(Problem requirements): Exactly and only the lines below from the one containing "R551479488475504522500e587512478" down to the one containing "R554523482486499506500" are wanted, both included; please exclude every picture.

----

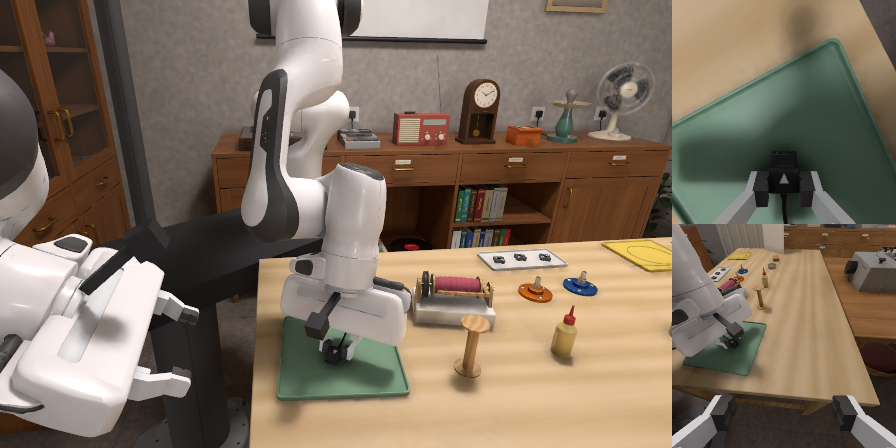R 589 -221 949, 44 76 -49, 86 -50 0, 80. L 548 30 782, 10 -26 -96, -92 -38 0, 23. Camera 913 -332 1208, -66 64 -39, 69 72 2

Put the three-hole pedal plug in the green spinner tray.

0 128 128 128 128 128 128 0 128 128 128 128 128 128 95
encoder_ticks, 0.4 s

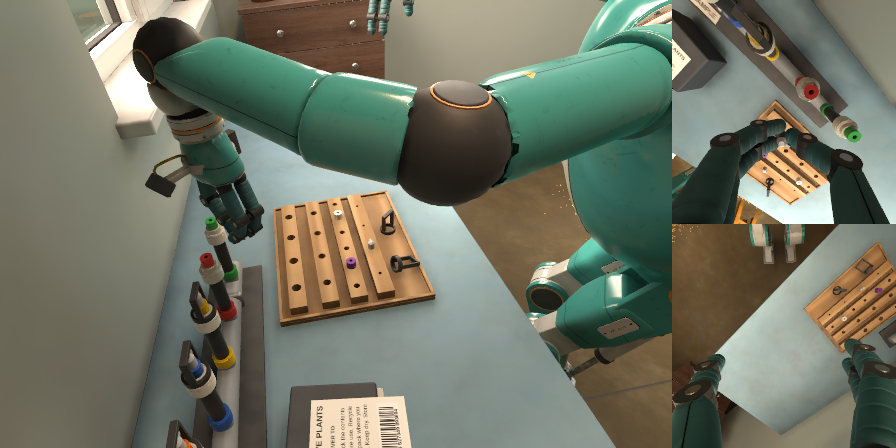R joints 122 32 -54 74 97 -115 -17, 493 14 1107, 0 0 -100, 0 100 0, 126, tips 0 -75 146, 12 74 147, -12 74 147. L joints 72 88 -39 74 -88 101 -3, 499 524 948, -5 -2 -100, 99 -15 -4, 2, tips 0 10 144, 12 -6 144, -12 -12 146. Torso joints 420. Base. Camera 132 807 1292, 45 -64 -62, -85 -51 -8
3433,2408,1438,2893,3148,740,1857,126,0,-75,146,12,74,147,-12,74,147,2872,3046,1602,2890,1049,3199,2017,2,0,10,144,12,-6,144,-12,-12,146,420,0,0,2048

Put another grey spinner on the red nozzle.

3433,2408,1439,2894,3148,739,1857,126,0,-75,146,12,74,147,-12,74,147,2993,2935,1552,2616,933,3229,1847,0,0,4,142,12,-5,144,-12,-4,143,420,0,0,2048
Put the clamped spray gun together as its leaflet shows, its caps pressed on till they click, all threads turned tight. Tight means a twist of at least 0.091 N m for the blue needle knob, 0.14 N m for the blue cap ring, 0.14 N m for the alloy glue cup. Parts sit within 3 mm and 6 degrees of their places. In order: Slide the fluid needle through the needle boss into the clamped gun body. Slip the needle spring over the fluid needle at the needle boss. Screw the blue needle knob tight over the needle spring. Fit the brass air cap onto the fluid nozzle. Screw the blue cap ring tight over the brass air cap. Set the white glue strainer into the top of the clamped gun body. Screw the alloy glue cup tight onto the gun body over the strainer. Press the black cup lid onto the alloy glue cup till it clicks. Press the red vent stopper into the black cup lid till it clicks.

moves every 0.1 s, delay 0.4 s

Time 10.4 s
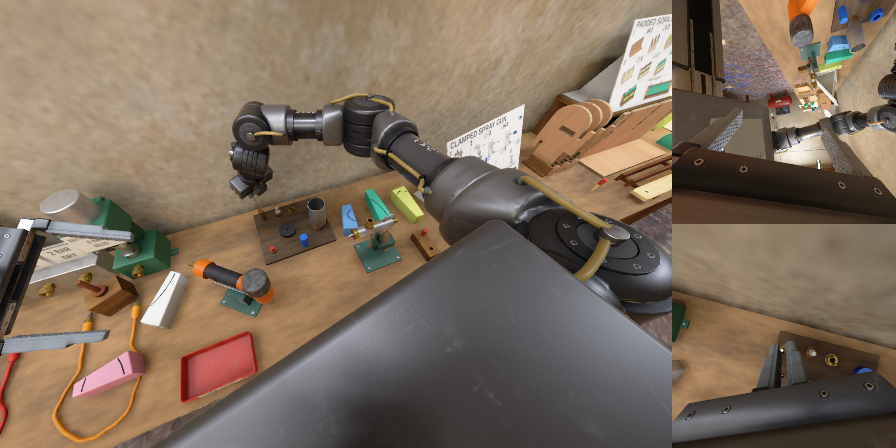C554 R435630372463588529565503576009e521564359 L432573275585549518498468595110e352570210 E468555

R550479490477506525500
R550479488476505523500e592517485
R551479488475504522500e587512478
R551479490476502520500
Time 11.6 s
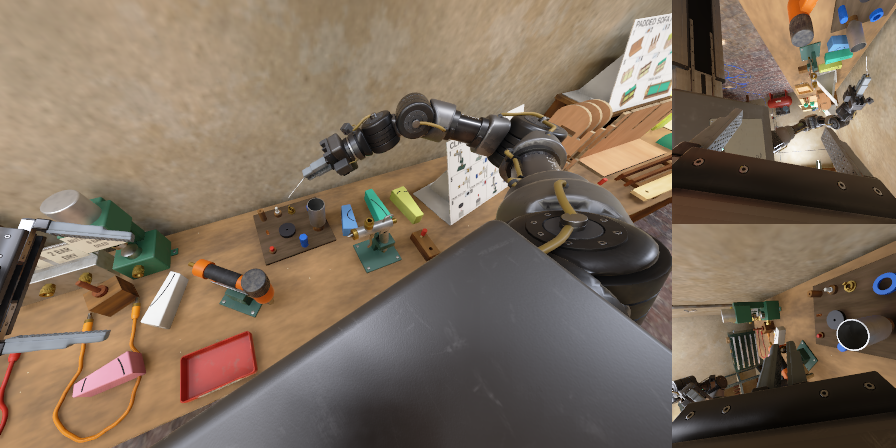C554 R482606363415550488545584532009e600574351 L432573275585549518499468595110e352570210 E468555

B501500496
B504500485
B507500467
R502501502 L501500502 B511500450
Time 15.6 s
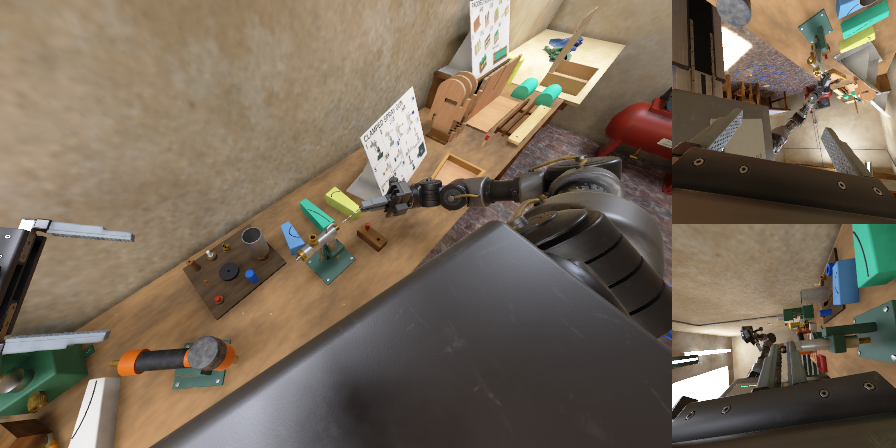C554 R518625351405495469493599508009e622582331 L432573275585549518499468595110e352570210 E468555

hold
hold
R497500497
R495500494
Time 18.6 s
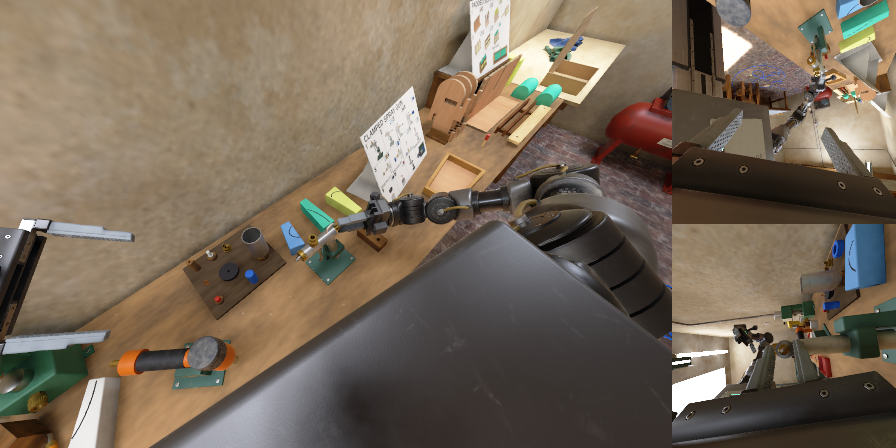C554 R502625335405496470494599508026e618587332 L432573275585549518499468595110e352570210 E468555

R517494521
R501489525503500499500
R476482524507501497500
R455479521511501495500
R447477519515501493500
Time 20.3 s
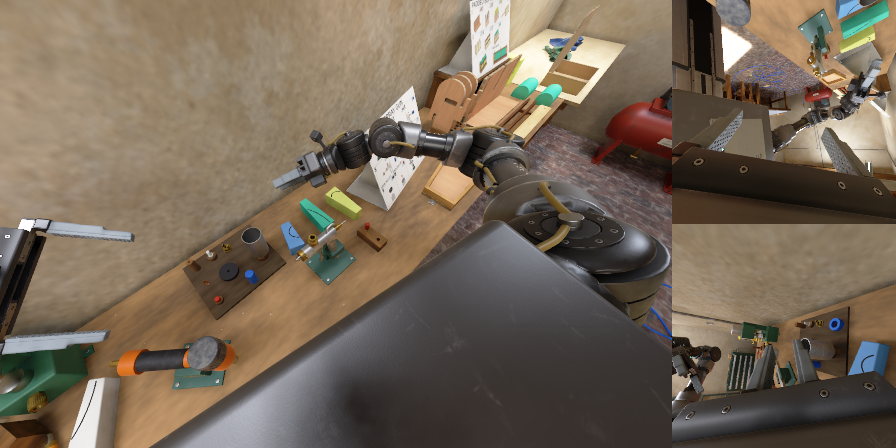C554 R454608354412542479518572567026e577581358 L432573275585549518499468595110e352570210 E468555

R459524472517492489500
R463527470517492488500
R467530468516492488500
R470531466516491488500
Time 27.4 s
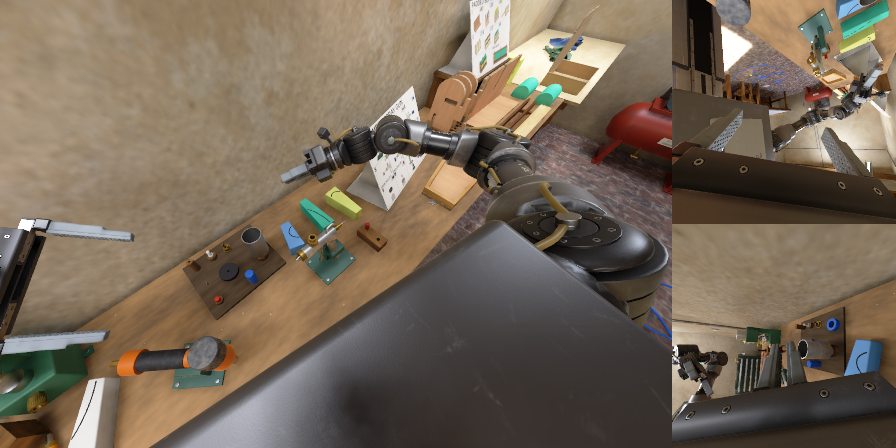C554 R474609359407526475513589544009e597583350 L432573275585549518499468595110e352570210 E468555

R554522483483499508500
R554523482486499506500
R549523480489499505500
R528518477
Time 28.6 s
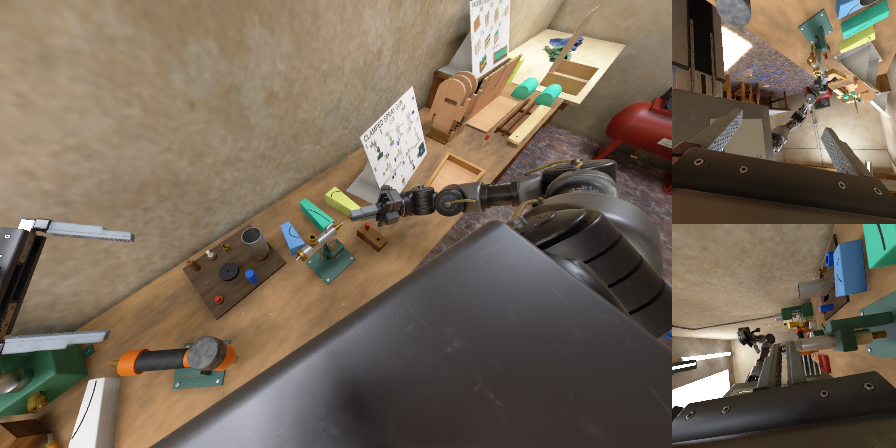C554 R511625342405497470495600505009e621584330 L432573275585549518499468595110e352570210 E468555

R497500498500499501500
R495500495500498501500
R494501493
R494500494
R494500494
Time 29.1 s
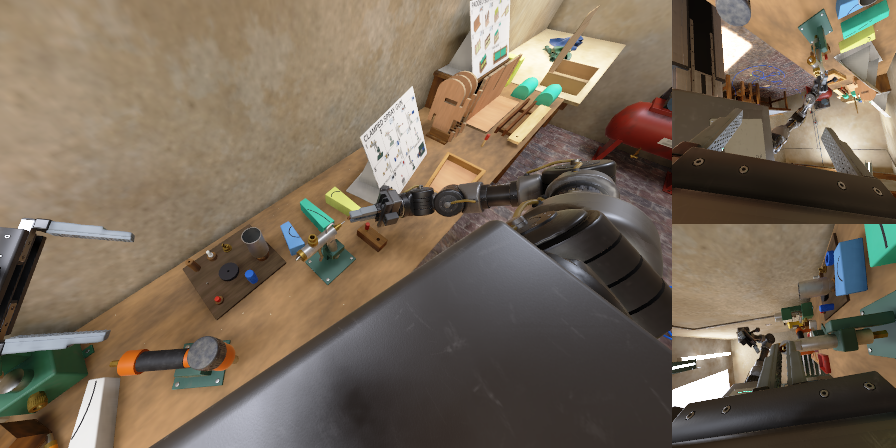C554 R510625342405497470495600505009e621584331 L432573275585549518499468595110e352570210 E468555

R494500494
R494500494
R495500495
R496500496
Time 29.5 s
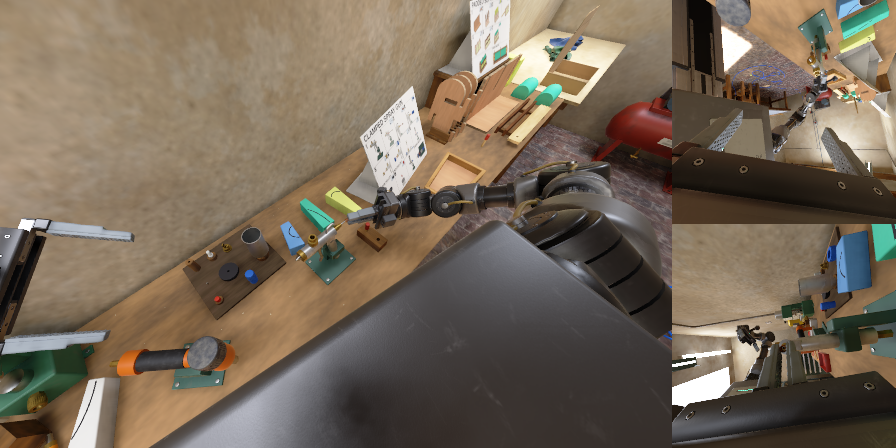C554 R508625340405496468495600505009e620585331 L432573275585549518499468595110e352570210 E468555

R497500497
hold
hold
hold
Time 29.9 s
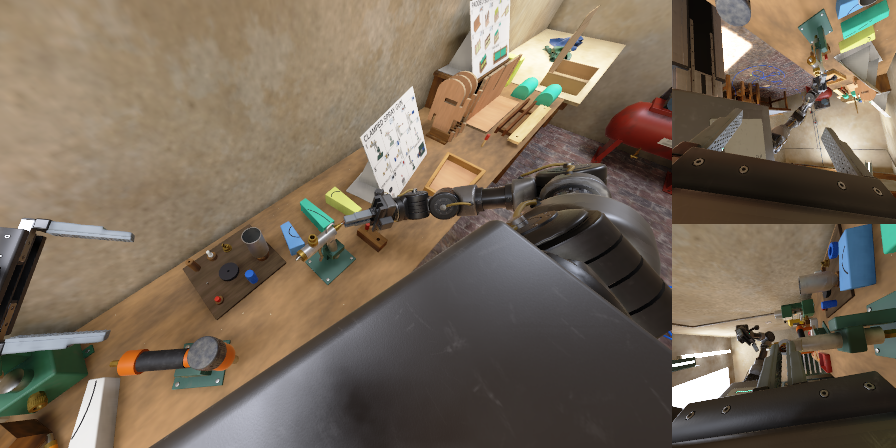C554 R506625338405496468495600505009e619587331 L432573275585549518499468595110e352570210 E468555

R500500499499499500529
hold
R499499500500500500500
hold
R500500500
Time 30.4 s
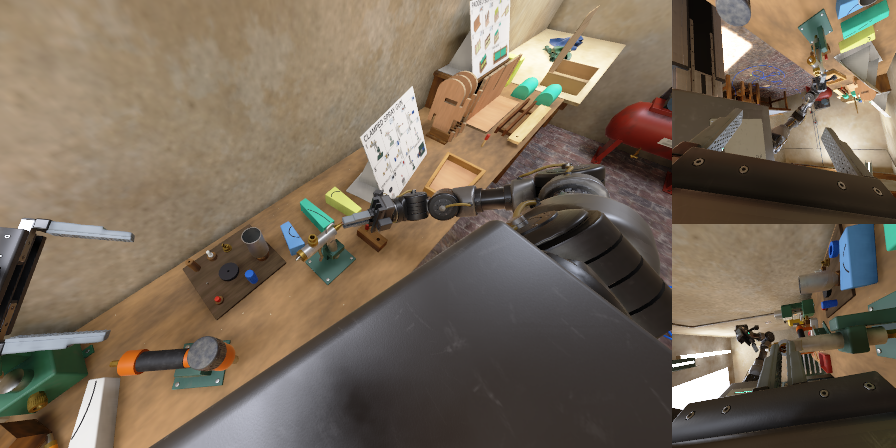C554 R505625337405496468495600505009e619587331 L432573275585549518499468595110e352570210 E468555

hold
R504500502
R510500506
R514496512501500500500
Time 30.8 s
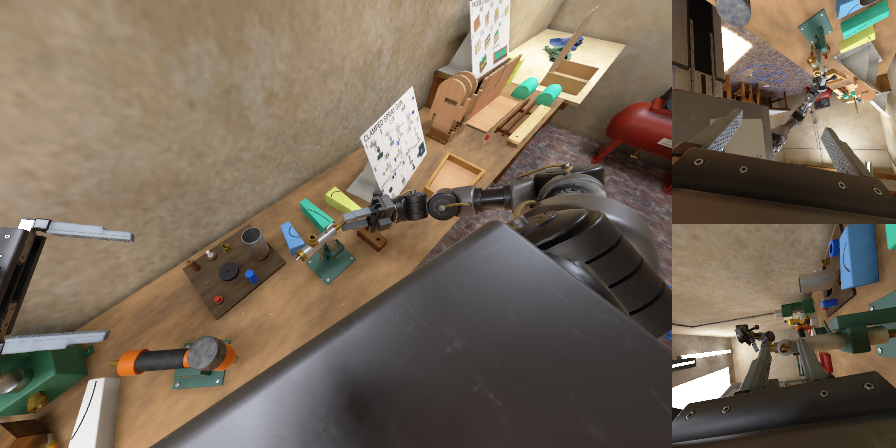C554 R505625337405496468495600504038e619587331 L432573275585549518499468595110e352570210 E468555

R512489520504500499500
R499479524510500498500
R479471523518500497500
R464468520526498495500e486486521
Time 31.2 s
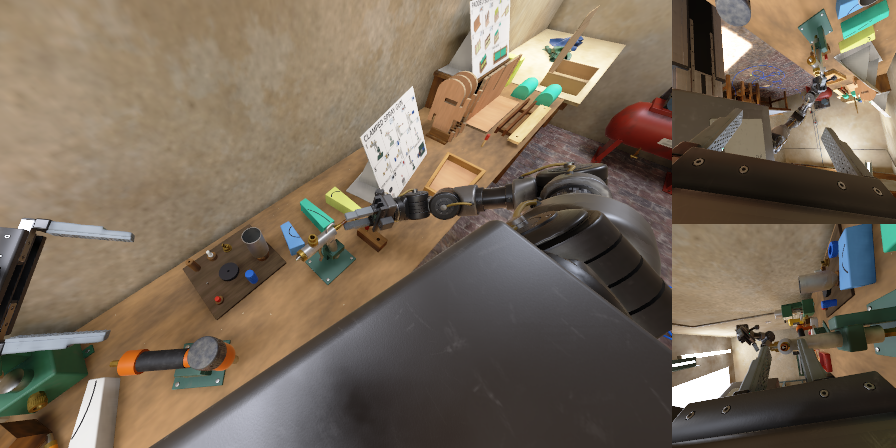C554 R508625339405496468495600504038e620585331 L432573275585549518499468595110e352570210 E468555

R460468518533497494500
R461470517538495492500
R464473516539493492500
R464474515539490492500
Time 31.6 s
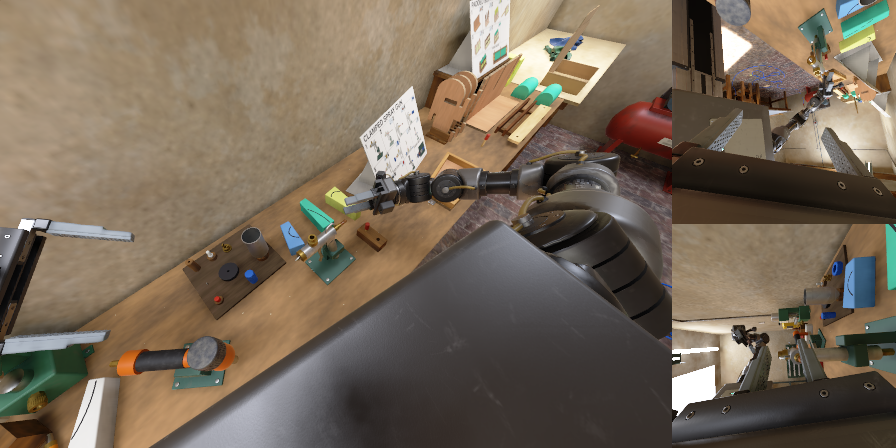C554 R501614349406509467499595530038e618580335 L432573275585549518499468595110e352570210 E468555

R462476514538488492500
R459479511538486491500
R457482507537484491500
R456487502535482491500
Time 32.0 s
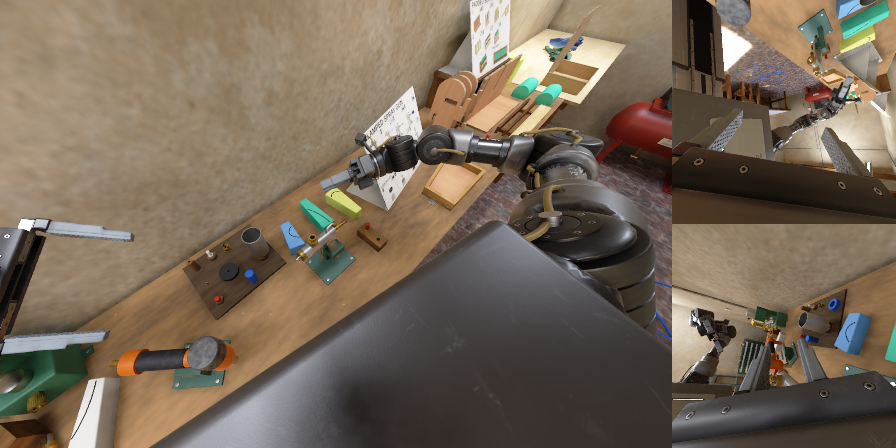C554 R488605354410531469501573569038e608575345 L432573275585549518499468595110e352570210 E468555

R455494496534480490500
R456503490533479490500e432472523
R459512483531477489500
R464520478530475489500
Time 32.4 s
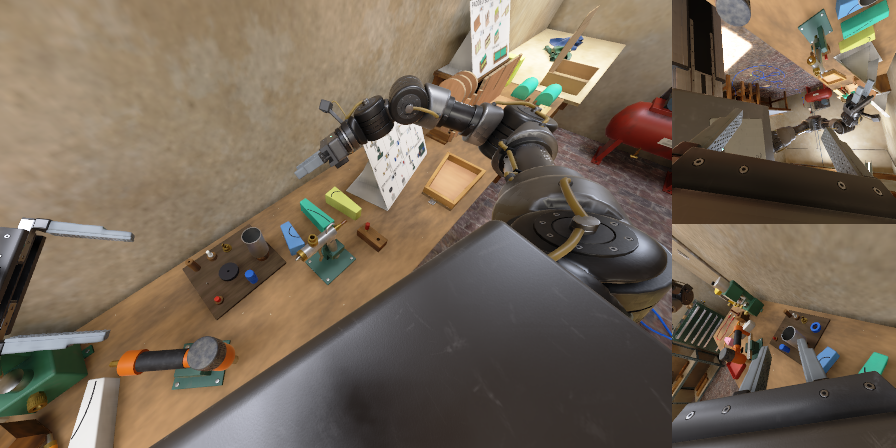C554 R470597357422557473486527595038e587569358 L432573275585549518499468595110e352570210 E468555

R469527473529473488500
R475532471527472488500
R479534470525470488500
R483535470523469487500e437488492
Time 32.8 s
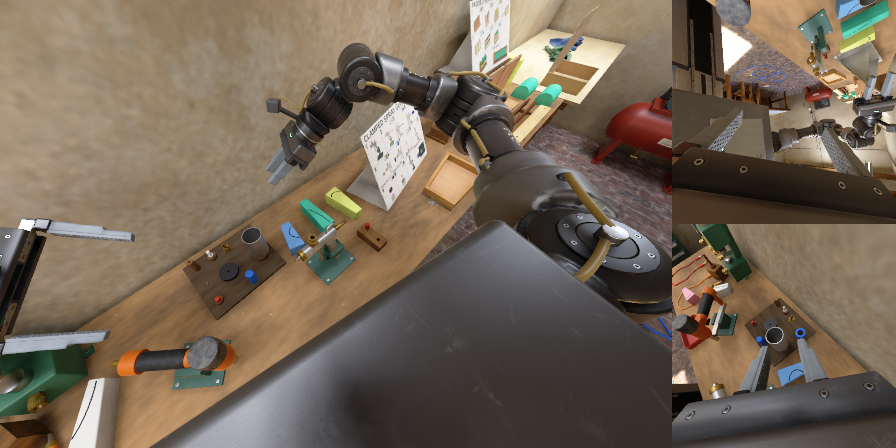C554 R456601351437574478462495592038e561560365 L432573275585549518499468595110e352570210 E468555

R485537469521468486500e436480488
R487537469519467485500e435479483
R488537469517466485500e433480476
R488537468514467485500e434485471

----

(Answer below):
R551479488475504522500e587512478
R551479490476502520500
Time 11.6 s
C554 R482606363415550488545584532009e600574351 L432573275585549518499468595110e352570210 E468555

B501500496
B504500485
B507500467
R502501502 L501500502 B511500450
Time 15.6 s
C554 R518625351405495469493599508009e622582331 L432573275585549518499468595110e352570210 E468555

hold
hold
R497500497
R495500494
Time 18.6 s
C554 R502625335405496470494599508026e618587332 L432573275585549518499468595110e352570210 E468555

R517494521
R501489525503500499500
R476482524507501497500
R455479521511501495500
R447477519515501493500
Time 20.3 s
C554 R454608354412542479518572567026e577581358 L432573275585549518499468595110e352570210 E468555

R459524472517492489500
R463527470517492488500
R467530468516492488500
R470531466516491488500
Time 27.4 s
C554 R474609359407526475513589544009e597583350 L432573275585549518499468595110e352570210 E468555

R554522483483499508500
R554523482486499506500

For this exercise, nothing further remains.